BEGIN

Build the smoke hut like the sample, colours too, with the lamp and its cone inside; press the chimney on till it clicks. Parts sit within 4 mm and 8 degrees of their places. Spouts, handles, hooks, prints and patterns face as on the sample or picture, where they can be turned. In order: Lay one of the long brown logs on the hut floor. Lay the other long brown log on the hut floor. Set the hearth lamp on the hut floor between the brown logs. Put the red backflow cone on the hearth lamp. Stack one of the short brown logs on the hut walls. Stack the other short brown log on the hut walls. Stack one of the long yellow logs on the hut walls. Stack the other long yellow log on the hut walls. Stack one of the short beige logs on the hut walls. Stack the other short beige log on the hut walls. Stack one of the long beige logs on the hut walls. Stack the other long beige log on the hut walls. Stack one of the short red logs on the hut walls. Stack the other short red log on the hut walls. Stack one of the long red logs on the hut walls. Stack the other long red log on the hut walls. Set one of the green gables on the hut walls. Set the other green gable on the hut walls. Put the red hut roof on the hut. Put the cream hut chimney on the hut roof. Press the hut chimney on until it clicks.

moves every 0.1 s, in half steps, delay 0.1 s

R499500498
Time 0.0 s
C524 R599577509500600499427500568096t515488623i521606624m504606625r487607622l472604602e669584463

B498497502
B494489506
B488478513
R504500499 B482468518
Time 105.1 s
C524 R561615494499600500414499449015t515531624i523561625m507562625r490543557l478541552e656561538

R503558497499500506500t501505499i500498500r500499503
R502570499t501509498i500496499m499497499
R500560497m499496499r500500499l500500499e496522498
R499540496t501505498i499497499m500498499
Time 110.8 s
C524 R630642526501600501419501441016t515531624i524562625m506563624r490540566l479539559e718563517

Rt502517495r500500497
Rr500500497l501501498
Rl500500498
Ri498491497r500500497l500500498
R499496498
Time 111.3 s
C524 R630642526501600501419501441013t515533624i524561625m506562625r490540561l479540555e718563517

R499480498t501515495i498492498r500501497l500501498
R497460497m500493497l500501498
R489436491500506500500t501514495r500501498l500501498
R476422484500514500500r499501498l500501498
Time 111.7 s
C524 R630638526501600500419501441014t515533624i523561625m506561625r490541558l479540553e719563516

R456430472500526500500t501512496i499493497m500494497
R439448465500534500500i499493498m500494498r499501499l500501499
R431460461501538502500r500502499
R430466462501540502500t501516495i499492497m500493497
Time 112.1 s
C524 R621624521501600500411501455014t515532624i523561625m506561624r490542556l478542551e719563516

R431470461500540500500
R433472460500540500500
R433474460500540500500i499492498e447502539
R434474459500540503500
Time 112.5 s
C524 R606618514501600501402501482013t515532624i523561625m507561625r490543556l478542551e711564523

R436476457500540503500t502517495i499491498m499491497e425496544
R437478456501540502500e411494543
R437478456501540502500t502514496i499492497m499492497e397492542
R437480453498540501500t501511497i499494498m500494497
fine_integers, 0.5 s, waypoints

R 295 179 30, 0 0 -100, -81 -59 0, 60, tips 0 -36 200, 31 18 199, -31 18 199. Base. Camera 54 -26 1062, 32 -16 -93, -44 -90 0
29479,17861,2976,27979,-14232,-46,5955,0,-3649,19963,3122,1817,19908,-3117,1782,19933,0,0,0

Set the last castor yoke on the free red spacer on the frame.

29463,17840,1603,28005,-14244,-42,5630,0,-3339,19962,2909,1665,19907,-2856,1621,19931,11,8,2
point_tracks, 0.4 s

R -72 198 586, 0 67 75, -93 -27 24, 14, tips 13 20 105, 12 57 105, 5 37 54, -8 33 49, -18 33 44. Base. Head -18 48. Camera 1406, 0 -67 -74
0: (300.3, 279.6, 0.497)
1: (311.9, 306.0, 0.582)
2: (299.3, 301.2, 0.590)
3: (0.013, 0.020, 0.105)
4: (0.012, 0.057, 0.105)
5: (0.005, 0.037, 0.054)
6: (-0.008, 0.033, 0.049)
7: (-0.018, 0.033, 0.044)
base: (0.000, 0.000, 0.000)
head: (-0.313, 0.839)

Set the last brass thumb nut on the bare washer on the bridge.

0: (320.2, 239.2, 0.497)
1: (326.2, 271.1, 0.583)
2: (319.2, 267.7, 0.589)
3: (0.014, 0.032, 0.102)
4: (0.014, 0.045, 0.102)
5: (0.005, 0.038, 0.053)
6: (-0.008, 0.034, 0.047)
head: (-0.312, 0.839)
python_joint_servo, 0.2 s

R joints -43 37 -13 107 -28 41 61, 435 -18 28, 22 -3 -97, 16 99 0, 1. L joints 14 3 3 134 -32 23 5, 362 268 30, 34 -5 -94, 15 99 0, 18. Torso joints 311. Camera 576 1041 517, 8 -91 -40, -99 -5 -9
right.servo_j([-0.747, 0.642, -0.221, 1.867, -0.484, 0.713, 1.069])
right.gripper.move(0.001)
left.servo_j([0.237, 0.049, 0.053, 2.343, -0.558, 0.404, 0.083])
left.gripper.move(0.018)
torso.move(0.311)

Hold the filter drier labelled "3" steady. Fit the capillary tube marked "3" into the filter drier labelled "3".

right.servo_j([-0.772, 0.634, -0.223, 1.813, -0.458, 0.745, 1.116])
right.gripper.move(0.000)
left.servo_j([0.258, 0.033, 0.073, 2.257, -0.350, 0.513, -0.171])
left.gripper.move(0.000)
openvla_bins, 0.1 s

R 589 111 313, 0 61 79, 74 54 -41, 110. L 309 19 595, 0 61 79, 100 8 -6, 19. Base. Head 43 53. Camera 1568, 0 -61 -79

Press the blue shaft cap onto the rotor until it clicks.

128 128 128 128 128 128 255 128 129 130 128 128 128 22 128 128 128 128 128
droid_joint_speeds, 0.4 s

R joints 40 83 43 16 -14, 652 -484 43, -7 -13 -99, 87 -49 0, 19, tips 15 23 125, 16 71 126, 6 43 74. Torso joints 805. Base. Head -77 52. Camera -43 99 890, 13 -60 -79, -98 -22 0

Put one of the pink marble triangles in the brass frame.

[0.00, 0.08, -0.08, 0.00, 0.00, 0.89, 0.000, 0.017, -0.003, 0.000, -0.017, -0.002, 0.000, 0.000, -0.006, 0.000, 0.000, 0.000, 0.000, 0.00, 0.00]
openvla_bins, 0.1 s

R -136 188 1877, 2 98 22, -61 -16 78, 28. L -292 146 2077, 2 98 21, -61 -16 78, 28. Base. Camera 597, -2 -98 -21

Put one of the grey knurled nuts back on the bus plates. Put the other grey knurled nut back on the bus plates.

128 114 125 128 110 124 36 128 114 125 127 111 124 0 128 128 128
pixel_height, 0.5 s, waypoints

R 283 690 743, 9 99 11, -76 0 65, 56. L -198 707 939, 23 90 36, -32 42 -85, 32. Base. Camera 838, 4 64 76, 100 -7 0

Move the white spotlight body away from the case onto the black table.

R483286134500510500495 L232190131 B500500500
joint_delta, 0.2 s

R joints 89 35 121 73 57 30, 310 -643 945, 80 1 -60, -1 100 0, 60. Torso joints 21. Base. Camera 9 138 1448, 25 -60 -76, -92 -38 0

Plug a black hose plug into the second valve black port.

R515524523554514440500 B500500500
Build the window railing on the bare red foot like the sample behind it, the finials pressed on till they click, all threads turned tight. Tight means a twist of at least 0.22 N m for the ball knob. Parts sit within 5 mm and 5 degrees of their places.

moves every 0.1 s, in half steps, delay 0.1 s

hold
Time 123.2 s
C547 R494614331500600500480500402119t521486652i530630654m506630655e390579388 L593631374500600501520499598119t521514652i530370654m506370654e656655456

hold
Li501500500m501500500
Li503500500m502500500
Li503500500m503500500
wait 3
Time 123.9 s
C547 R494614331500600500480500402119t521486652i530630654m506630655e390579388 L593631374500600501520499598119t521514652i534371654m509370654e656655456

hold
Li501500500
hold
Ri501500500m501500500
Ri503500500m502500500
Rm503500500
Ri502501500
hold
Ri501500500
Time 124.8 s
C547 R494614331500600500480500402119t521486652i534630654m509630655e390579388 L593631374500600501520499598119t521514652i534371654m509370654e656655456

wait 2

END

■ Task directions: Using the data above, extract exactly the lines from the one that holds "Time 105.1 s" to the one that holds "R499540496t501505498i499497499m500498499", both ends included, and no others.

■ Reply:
Time 105.1 s
C524 R561615494499600500414499449015t515531624i523561625m507562625r490543557l478541552e656561538

R503558497499500506500t501505499i500498500r500499503
R502570499t501509498i500496499m499497499
R500560497m499496499r500500499l500500499e496522498
R499540496t501505498i499497499m500498499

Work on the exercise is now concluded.